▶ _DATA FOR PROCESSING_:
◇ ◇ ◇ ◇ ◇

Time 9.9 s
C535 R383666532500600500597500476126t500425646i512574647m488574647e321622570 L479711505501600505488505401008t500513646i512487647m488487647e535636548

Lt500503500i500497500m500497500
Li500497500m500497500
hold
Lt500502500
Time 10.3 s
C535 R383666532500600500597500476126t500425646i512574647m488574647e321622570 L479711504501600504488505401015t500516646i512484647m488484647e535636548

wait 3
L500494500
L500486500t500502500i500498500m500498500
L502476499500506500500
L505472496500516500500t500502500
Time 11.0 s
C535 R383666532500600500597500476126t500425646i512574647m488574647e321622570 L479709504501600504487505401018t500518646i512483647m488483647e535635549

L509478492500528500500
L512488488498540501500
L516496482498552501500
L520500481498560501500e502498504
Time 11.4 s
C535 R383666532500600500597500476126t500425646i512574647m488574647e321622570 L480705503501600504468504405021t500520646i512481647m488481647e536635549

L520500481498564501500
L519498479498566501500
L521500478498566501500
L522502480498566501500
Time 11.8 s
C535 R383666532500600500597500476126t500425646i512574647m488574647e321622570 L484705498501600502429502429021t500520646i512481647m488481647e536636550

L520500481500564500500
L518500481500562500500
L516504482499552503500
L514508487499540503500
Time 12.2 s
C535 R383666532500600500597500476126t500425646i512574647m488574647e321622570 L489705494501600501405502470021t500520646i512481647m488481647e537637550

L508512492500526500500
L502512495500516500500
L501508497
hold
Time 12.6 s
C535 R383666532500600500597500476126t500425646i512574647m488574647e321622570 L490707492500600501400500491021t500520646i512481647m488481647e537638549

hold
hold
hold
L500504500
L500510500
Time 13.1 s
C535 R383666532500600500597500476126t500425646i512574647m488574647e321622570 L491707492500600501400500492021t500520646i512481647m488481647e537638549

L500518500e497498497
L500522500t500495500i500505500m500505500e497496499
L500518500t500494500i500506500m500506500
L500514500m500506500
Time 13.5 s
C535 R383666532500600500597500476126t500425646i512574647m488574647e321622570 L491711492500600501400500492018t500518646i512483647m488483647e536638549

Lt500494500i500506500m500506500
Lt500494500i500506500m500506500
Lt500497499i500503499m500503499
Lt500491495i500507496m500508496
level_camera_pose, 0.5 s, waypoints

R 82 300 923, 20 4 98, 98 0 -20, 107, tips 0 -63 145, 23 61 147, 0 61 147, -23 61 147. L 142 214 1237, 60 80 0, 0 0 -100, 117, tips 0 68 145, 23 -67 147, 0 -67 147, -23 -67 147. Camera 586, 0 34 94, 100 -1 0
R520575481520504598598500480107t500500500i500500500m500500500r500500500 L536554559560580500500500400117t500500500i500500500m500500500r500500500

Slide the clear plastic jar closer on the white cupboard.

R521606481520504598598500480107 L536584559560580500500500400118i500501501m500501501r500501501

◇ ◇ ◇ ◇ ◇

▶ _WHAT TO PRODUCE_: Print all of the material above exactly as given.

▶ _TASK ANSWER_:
Time 9.9 s
C535 R383666532500600500597500476126t500425646i512574647m488574647e321622570 L479711505501600505488505401008t500513646i512487647m488487647e535636548

Lt500503500i500497500m500497500
Li500497500m500497500
hold
Lt500502500
Time 10.3 s
C535 R383666532500600500597500476126t500425646i512574647m488574647e321622570 L479711504501600504488505401015t500516646i512484647m488484647e535636548

wait 3
L500494500
L500486500t500502500i500498500m500498500
L502476499500506500500
L505472496500516500500t500502500
Time 11.0 s
C535 R383666532500600500597500476126t500425646i512574647m488574647e321622570 L479709504501600504487505401018t500518646i512483647m488483647e535635549

L509478492500528500500
L512488488498540501500
L516496482498552501500
L520500481498560501500e502498504
Time 11.4 s
C535 R383666532500600500597500476126t500425646i512574647m488574647e321622570 L480705503501600504468504405021t500520646i512481647m488481647e536635549

L520500481498564501500
L519498479498566501500
L521500478498566501500
L522502480498566501500
Time 11.8 s
C535 R383666532500600500597500476126t500425646i512574647m488574647e321622570 L484705498501600502429502429021t500520646i512481647m488481647e536636550

L520500481500564500500
L518500481500562500500
L516504482499552503500
L514508487499540503500
Time 12.2 s
C535 R383666532500600500597500476126t500425646i512574647m488574647e321622570 L489705494501600501405502470021t500520646i512481647m488481647e537637550

L508512492500526500500
L502512495500516500500
L501508497
hold
Time 12.6 s
C535 R383666532500600500597500476126t500425646i512574647m488574647e321622570 L490707492500600501400500491021t500520646i512481647m488481647e537638549

hold
hold
hold
L500504500
L500510500
Time 13.1 s
C535 R383666532500600500597500476126t500425646i512574647m488574647e321622570 L491707492500600501400500492021t500520646i512481647m488481647e537638549

L500518500e497498497
L500522500t500495500i500505500m500505500e497496499
L500518500t500494500i500506500m500506500
L500514500m500506500
Time 13.5 s
C535 R383666532500600500597500476126t500425646i512574647m488574647e321622570 L491711492500600501400500492018t500518646i512483647m488483647e536638549

Lt500494500i500506500m500506500
Lt500494500i500506500m500506500
Lt500497499i500503499m500503499
Lt500491495i500507496m500508496
level_camera_pose, 0.5 s, waypoints

R 82 300 923, 20 4 98, 98 0 -20, 107, tips 0 -63 145, 23 61 147, 0 61 147, -23 61 147. L 142 214 1237, 60 80 0, 0 0 -100, 117, tips 0 68 145, 23 -67 147, 0 -67 147, -23 -67 147. Camera 586, 0 34 94, 100 -1 0
R520575481520504598598500480107t500500500i500500500m500500500r500500500 L536554559560580500500500400117t500500500i500500500m500500500r500500500

Slide the clear plastic jar closer on the white cupboard.

R521606481520504598598500480107 L536584559560580500500500400118i500501501m500501501r500501501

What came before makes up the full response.